While initial research concentrated on determining whether machine learning could utilize data to identify a participant's current emotional state, Picard and Pedrelli's current work at MIT's Jameel Clinic has evolved significantly. They now investigate whether machine learning can predict disorder trajectories, detect behavioral changes in individuals, and provide data that informs personalized medical interventions.
In 2016, Picard and Szymon Fedor, a research scientist in Picard's affective computing laboratory, initiated collaboration with Pedrelli. Following a successful small-scale pilot study, they are now in the fourth year of their five-year study funded by the National Institutes of Health.
To conduct their research, the team recruited MGH participants diagnosed with major depression who had recently modified their treatment approach. To date, 48 individuals have enrolled in the study. For 22 hours daily over a 12-week period, participants wear Empatica E4 wristbands. These wearable devices, created by one of Picard's companies, capture biometric information including electrodermal (skin) activity. Participants also install applications on their smartphones that collect data on text messages, phone calls, location information, and app usage patterns. Additionally, these applications prompt participants to complete biweekly depression surveys.
Each week, patients meet with a clinician who evaluates their depressive symptoms.
"We input all the data collected from wearables and smartphones into our machine-learning algorithm and evaluate how effectively the machine learning predicts the labels assigned by clinicians," Picard states. "Currently, our prediction accuracy is quite high."
Empowering Individuals Through Technology
While developing effective machine-learning algorithms presents one set of challenges, designing a tool that genuinely empowers and supports users represents another significant hurdle.
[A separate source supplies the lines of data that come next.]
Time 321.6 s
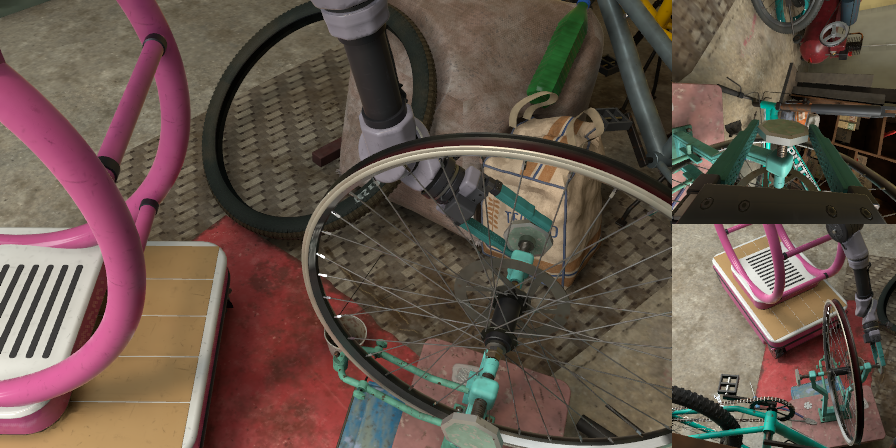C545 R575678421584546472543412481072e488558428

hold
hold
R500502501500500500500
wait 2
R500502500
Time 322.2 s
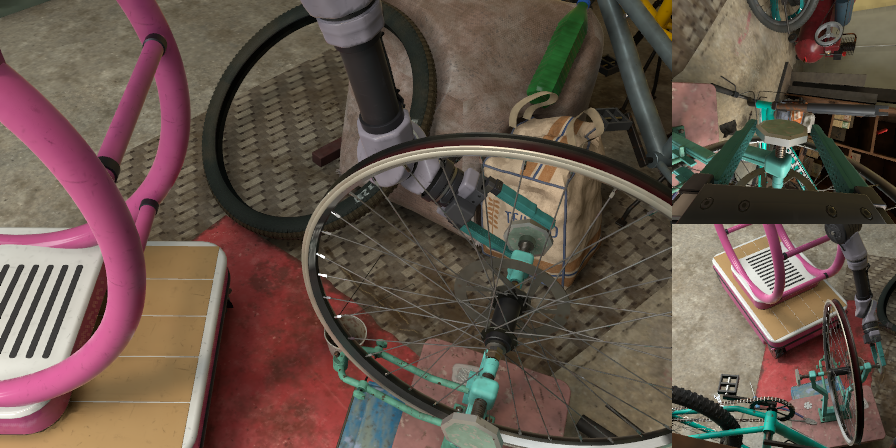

Picard notes, "The critical question we're now addressing is: once we have these machine-learning algorithms, how can they truly benefit people?"
Picard and her team are carefully considering how their machine-learning algorithms might present findings to users—potentially through a dedicated device, smartphone application, or even a system that notifies predetermined doctors or family members about optimal ways to support the user.
For instance, consider a technology that detects that an individual has recently experienced reduced sleep, spent more time indoors, and exhibited an elevated heart rate. These subtle changes might escape notice by both the individual and their loved ones. Machine-learning algorithms could analyze these data points, mapping them against the individual's historical patterns and the experiences of other users. The technology might then encourage the individual to engage in behaviors that previously improved their well-being or prompt them to contact their healthcare provider.
If implemented inappropriately, this type of technology could potentially produce adverse effects. For example, if an application alerts someone that they're approaching a severe depressive episode, this information might trigger discouragement or intensify negative emotions. To address this concern, Pedrelli and Picard are actively involving actual users in the design process to create a tool that provides assistance without causing harm.
"An effective tool might inform an individual: 'The reason you're feeling down may relate to changes in your sleep patterns, reduced social activity, and decreased time spent with friends, along with diminished physical activity. We recommend finding ways to increase these activities,'" Picard explains. The team also prioritizes data privacy and ensures informed consent from all participants.
Artificial intelligence and machine-learning algorithms can identify connections and patterns in large datasets that humans might easily overlook, Picard concludes. "I believe there's a compelling argument for technology helping humans better understand and support other humans."